Correlation Between Hamilton Beach and Aterian
Can any of the company-specific risk be diversified away by investing in both Hamilton Beach and Aterian at the same time? Although using a correlation coefficient on its own may not help to predict future stock returns, this module helps to understand the diversifiable risk of combining Hamilton Beach and Aterian into the same portfolio, which is an essential part of the fundamental portfolio management process.
By analyzing existing cross correlation between Hamilton Beach Brands and Aterian, you can compare the effects of market volatilities on Hamilton Beach and Aterian and check how they will diversify away market risk if combined in the same portfolio for a given time horizon. You can also utilize pair trading strategies of matching a long position in Hamilton Beach with a short position of Aterian. Check out your portfolio center. Please also check ongoing floating volatility patterns of Hamilton Beach and Aterian.
Diversification Opportunities for Hamilton Beach and Aterian
-0.19 | Correlation Coefficient |
Good diversification
The 3 months correlation between Hamilton and Aterian is -0.19. Overlapping area represents the amount of risk that can be diversified away by holding Hamilton Beach Brands and Aterian in the same portfolio, assuming nothing else is changed. The correlation between historical prices or returns on Aterian and Hamilton Beach is a relative statistical measure of the degree to which these equity instruments tend to move together. The correlation coefficient measures the extent to which returns on Hamilton Beach Brands are associated (or correlated) with Aterian. Values of the correlation coefficient range from -1 to +1, where. The correlation of zero (0) is possible when the price movement of Aterian has no effect on the direction of Hamilton Beach i.e., Hamilton Beach and Aterian go up and down completely randomly.
Pair Corralation between Hamilton Beach and Aterian
Considering the 90-day investment horizon Hamilton Beach Brands is expected to generate 0.47 times more return on investment than Aterian. However, Hamilton Beach Brands is 2.12 times less risky than Aterian.
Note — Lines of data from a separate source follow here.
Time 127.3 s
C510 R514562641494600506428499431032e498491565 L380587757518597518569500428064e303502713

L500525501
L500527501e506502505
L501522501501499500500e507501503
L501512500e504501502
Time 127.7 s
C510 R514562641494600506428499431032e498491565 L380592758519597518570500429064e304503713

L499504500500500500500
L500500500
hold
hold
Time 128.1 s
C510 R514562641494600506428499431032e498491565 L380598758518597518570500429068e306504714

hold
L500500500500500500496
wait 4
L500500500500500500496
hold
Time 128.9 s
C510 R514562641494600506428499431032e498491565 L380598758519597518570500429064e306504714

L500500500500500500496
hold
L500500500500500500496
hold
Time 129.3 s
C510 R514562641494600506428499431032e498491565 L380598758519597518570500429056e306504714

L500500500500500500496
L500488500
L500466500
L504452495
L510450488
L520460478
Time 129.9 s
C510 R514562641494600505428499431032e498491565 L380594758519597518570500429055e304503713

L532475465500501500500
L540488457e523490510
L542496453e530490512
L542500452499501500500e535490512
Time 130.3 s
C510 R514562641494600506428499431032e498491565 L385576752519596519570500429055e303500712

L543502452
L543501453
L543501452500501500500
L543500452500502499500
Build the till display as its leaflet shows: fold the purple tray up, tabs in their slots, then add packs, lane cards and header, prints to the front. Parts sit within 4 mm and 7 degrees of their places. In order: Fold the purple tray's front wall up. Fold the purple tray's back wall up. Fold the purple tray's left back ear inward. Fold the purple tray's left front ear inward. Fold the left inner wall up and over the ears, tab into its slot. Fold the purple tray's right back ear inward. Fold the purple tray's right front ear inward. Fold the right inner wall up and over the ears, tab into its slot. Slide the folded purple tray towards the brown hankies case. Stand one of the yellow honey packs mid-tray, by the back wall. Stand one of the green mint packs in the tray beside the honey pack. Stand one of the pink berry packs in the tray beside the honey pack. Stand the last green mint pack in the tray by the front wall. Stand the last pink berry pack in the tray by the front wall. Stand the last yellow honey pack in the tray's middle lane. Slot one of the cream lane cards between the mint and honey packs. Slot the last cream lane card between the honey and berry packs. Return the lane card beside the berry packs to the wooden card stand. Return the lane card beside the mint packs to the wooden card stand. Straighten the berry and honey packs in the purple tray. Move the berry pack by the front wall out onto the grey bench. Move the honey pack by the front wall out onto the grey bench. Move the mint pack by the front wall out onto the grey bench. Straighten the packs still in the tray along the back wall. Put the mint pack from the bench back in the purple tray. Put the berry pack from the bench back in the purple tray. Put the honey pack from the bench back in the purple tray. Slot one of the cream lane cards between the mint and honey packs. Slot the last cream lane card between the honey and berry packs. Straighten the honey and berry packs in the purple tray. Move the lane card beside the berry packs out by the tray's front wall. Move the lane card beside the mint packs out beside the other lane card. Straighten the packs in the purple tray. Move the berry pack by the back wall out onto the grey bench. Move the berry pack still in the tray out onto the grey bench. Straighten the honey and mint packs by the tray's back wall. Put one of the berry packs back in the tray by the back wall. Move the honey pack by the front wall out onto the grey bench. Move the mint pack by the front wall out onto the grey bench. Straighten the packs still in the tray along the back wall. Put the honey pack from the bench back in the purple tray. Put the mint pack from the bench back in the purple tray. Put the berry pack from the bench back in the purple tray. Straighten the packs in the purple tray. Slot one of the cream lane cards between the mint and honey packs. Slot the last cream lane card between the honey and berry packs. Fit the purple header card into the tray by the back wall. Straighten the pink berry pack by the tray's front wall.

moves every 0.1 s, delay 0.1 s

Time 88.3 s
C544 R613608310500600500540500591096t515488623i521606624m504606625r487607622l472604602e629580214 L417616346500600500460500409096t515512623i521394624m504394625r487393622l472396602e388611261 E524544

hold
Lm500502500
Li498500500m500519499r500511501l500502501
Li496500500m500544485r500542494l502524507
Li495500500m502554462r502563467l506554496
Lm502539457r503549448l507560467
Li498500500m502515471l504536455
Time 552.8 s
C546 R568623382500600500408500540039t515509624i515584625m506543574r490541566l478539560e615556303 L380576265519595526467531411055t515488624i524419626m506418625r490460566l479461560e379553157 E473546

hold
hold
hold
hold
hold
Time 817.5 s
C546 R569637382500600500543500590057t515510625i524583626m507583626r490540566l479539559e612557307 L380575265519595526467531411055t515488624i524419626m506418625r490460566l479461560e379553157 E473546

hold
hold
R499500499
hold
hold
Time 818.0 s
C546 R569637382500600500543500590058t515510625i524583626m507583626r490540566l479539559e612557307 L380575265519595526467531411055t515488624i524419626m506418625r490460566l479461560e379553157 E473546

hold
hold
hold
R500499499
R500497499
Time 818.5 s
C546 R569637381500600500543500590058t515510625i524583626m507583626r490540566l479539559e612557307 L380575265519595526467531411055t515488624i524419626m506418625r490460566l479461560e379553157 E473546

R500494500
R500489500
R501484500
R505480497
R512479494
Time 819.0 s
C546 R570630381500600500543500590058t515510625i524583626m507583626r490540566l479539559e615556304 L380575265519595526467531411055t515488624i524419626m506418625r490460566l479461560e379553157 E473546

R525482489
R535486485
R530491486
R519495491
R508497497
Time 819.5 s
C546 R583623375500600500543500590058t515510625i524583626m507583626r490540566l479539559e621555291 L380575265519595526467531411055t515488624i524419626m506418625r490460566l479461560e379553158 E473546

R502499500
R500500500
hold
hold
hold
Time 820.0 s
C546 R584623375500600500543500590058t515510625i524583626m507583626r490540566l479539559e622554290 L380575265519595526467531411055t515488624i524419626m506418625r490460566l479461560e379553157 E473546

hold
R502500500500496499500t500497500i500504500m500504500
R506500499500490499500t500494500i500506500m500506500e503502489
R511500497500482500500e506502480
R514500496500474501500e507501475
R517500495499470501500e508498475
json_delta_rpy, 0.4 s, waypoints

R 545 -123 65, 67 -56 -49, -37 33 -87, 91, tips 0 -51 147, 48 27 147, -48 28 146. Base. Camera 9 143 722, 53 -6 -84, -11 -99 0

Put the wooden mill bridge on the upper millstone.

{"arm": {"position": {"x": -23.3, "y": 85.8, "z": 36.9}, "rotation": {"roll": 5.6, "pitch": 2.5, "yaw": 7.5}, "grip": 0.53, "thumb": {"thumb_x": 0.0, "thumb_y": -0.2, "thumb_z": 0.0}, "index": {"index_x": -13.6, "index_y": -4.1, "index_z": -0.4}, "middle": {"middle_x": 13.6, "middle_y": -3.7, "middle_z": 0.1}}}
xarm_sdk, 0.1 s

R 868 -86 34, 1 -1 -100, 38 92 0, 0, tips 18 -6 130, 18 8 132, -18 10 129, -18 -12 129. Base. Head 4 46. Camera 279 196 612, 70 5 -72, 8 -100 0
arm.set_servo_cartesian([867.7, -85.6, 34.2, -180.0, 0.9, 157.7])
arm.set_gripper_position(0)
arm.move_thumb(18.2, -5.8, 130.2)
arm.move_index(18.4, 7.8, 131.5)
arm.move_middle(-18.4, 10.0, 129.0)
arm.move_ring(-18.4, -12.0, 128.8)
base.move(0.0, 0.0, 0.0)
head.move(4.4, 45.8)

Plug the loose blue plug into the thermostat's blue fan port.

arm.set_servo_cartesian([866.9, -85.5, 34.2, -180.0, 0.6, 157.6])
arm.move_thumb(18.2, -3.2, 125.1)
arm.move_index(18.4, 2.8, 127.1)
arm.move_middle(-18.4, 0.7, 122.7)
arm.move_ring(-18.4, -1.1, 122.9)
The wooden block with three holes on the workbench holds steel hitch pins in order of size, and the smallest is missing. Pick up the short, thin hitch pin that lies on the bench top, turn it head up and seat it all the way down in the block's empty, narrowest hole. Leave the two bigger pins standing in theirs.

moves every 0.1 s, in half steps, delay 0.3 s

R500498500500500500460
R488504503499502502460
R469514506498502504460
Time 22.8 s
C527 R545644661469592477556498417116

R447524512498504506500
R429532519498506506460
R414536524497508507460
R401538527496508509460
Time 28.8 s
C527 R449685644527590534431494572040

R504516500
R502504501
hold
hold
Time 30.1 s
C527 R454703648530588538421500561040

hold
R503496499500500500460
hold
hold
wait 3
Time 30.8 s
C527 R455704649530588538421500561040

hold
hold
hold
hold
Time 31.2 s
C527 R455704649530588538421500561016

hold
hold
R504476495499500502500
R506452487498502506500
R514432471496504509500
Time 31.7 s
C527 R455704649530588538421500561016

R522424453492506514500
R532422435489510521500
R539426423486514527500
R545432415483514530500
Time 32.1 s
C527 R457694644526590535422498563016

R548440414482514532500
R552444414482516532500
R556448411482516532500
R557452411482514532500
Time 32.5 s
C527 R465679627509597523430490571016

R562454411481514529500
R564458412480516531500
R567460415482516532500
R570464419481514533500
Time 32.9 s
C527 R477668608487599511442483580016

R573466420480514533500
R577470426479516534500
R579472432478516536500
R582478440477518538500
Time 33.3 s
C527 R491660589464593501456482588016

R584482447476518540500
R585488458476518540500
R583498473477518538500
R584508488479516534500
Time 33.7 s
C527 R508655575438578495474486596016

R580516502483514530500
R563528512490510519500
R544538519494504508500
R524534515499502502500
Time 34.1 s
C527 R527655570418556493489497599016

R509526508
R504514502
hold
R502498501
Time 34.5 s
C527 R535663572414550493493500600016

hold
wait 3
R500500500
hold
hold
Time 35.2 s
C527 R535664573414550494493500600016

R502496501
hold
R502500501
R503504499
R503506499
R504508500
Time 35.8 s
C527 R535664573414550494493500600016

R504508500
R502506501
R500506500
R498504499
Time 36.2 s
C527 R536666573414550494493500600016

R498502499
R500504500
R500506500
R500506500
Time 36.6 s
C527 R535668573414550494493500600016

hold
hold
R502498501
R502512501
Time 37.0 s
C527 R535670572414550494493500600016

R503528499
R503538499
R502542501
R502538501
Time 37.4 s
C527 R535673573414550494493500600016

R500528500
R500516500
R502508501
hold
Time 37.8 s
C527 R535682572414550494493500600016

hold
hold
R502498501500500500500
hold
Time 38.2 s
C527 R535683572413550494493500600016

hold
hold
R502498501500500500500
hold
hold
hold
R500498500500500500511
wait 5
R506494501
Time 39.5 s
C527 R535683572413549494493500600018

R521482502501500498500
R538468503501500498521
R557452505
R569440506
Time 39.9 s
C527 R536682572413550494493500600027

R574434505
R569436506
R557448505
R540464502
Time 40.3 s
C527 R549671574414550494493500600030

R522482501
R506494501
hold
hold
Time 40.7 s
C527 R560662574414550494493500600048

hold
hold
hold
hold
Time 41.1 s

It trades about 0.1 of its potential returns per unit of risk. Aterian is currently generating about 0.0 per unit of risk. If you would invest 1,650 in Hamilton Beach Brands on December 28, 2024 and sell it today you would earn a total of 296.00 from holding Hamilton Beach Brands or generate 17.94% return on investment over 90 days.
Time Period | 3 Months [change] |
Direction | Moves Against |
Strength | Insignificant |
Accuracy | 100.0% |
Values | Daily Returns |
Hamilton Beach Brands vs. Aterian
Performance |
Timeline |
Hamilton Beach Brands |
Aterian |
Hamilton Beach and Aterian Volatility Contrast
Predicted Return Density |
Returns |
Pair Trading with Hamilton Beach and Aterian
The main advantage of trading using opposite Hamilton Beach and Aterian positions is that it hedges away some unsystematic risk. Because of two separate transactions, even if Hamilton Beach position performs unexpectedly, Aterian can make up some of the losses. Pair trading also minimizes risk from directional movements in the market. For example, if an entire industry or sector drops because of unexpected headlines, the short position in Aterian will offset losses from the drop in Aterian's long position.Hamilton Beach vs. Bassett Furniture Industries | Hamilton Beach vs. Flexsteel Industries | Hamilton Beach vs. Natuzzi SpA | Hamilton Beach vs. La Z Boy Incorporated |
Check out your portfolio center.Note that this page's information should be used as a complementary analysis to find the right mix of equity instruments to add to your existing portfolios or create a brand new portfolio. You can also try the Insider Screener module to find insiders across different sectors to evaluate their impact on performance.